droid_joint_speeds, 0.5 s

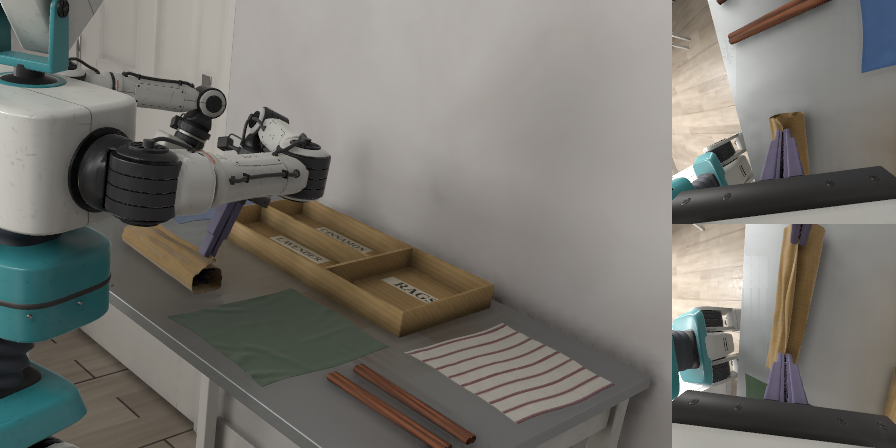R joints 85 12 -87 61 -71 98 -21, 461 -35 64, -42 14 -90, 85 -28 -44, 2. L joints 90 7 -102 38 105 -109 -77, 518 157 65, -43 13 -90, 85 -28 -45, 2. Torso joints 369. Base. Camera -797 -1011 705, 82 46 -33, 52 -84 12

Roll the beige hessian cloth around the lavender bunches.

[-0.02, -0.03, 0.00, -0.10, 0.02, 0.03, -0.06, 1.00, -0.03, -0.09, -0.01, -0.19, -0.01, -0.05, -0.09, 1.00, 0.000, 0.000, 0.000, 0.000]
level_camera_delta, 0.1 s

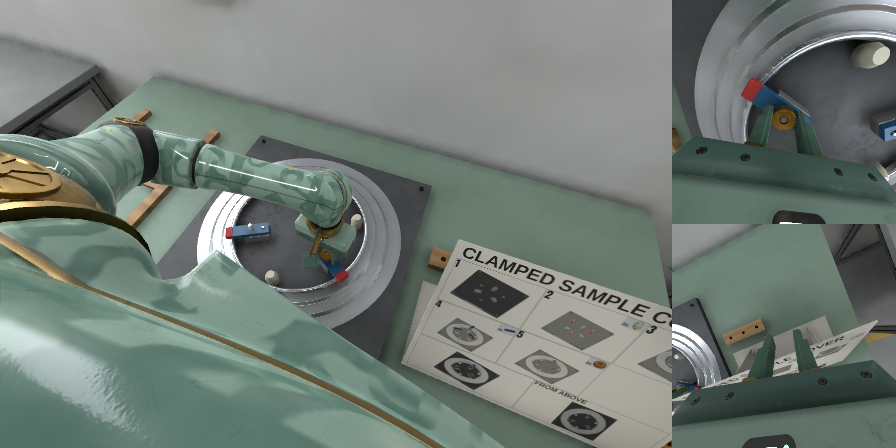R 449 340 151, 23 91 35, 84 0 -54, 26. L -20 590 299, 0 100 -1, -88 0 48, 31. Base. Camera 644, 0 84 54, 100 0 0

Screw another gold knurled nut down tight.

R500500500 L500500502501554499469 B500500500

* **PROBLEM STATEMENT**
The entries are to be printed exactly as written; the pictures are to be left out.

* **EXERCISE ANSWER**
droid_joint_speeds, 0.5 s

R joints 85 12 -87 61 -71 98 -21, 461 -35 64, -42 14 -90, 85 -28 -44, 2. L joints 90 7 -102 38 105 -109 -77, 518 157 65, -43 13 -90, 85 -28 -45, 2. Torso joints 369. Base. Camera -797 -1011 705, 82 46 -33, 52 -84 12

Roll the beige hessian cloth around the lavender bunches.

[-0.02, -0.03, 0.00, -0.10, 0.02, 0.03, -0.06, 1.00, -0.03, -0.09, -0.01, -0.19, -0.01, -0.05, -0.09, 1.00, 0.000, 0.000, 0.000, 0.000]
level_camera_delta, 0.1 s

R 449 340 151, 23 91 35, 84 0 -54, 26. L -20 590 299, 0 100 -1, -88 0 48, 31. Base. Camera 644, 0 84 54, 100 0 0

Screw another gold knurled nut down tight.

R500500500 L500500502501554499469 B500500500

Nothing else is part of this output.